Davis ist der sechste Minister, den May seit der Neuwahl im vergangenen Juni verliert. Verteidigungsminister Michael Fallon und Vize-Regierungschef Damian Green hatten nach Belästigungsvorwürfen ihre Posten aufgegeben. Entwicklungshilfeministerin Priti Patel trat zurück, weil sie sich ohne Absprache im Israel-Urlaub mit Ministerpräsident Benjamin Netanjahu getroffen hatte. Innenministerin Amber Rudd musste im Skandal um die unrechtmäßige Behandlung von Gastarbeitern aus der Karibik als illegale Einwanderer abtreten. Nur ein Rücktritt war nicht von einem Skandal ausgelöst worden: James Brokenshire hatte sein Amt als britischer Nordirland-Minister wegen einer Erkrankung aufgegeben. Er kehrte - gesundet - als Minister für Kommunen an den Kabinettstisch zurück.

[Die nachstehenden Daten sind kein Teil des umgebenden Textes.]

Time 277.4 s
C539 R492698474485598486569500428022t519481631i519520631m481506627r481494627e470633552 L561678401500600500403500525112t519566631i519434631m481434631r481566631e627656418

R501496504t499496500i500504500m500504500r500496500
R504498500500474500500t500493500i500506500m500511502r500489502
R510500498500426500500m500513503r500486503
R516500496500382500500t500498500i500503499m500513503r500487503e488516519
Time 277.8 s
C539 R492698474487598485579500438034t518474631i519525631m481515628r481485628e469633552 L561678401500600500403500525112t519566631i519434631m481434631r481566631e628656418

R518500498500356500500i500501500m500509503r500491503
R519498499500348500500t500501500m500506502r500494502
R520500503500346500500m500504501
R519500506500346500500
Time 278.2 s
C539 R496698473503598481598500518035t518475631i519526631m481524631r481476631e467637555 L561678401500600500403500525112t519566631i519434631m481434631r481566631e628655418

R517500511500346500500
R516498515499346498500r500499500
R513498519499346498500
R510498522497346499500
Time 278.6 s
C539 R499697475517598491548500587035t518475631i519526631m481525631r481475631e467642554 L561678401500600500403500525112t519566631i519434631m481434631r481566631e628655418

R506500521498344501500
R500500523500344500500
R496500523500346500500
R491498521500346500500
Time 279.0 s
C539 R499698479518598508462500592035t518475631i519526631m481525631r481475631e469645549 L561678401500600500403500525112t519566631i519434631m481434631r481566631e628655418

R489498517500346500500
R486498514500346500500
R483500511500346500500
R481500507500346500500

EU-Kommissionspräsident Jean-Claude Juncker und Ratspräsident Donald Tusk haben es bei einer Pressekonferenz mit dem ukrainischen Präsident Petro Poroschenko vermieden, die Rücktritte des britischen Brexit-Minister David Davis und Außenminister Boris Johnson zu kommentieren. "Politiker kommen und gehen", meinte Tusk lapidar.
Die Position der EU in den Verhandlungen über den Austritt Großbritanniens ändere sich deshalb nicht, so Tusk. Dem schloss sich Juncker vollinhaltlich an.
Am Freitag hatte Davis seinen Rücktritt eingereicht, Johnson folgte am Montag. Beide gelten als Befürworter eines harten Brexits und dürften mit der Entscheidung der britischen Premierministerin Theresa May eine enge wirtschaftlich Anbindung an die EU zu behalten unzufrieden sein.